Paul Rogers, 40, of Middlebury, pleaded guilty Wednesday to one count of devising a scheme to bribe a public official, and one count of conspiring to make false statements to the Federal Election Commission and impeding the enforcement of federal campaign finance laws.
Rogers was one of eight men who have been charged in a scheme to hide the source of $27,500 in campaign contributions which were allegedly intended to block state legislation detrimental to the roll-your-own tobacco industry.
At the time the donations were being made to Donovan’s unsuccessful congressional campaign, Donovan held one of the most influential positions in state government as Speaker of the House. The eight men, according to the federal indictment, sought to use straw donations to the campaign to kill the roll-your-own legislation, which was pending before the General Assembly.
The General Assembly ended up passing the roll-your-own legislation in a special legislative session last June, partially because they didn’t want the public to believe their influence had been bought.
Rogers was the third defendant to plead guilty. There are five more defendants who have been charged, but have yet to plead.

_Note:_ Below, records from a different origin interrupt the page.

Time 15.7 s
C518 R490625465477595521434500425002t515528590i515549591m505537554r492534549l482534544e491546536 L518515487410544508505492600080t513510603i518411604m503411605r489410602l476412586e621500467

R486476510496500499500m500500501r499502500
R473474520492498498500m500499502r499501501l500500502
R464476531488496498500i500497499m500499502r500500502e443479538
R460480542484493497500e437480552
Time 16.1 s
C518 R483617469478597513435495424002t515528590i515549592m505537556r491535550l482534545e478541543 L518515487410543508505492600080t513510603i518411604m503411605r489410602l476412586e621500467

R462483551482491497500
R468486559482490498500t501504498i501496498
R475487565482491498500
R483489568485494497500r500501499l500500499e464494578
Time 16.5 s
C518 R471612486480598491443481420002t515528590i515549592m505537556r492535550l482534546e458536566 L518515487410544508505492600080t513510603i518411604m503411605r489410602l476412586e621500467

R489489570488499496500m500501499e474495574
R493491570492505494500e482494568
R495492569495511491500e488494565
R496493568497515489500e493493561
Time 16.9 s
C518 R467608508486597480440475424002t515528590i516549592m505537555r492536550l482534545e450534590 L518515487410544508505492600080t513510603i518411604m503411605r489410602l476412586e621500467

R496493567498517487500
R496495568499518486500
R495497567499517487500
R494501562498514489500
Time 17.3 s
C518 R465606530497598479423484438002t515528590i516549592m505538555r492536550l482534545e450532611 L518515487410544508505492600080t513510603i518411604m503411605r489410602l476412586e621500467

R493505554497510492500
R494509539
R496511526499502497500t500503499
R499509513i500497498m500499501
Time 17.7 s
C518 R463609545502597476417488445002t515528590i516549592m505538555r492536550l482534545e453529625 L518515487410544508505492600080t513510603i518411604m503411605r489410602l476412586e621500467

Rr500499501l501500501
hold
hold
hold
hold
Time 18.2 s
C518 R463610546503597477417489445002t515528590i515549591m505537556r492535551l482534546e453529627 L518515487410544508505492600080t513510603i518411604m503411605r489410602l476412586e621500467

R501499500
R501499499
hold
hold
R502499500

Ray Soucy, the former union official who delivered the checks to Donovan’s campaign, pleaded guilty last July to devising a scheme to bribe a public official, conspiring to make false statements to the FEC and impeding the FEC’s enforcement of federal campaign finance laws. David Moffa, another former union president, pleaded guilty in November to conspiring to make false statements to the FEC and to impede the FEC’s enforcement of federal campaign finance laws. Soucy and Moffa await sentencing.
Rogers will be sentenced March 20 in U.S. District Court in New Haven.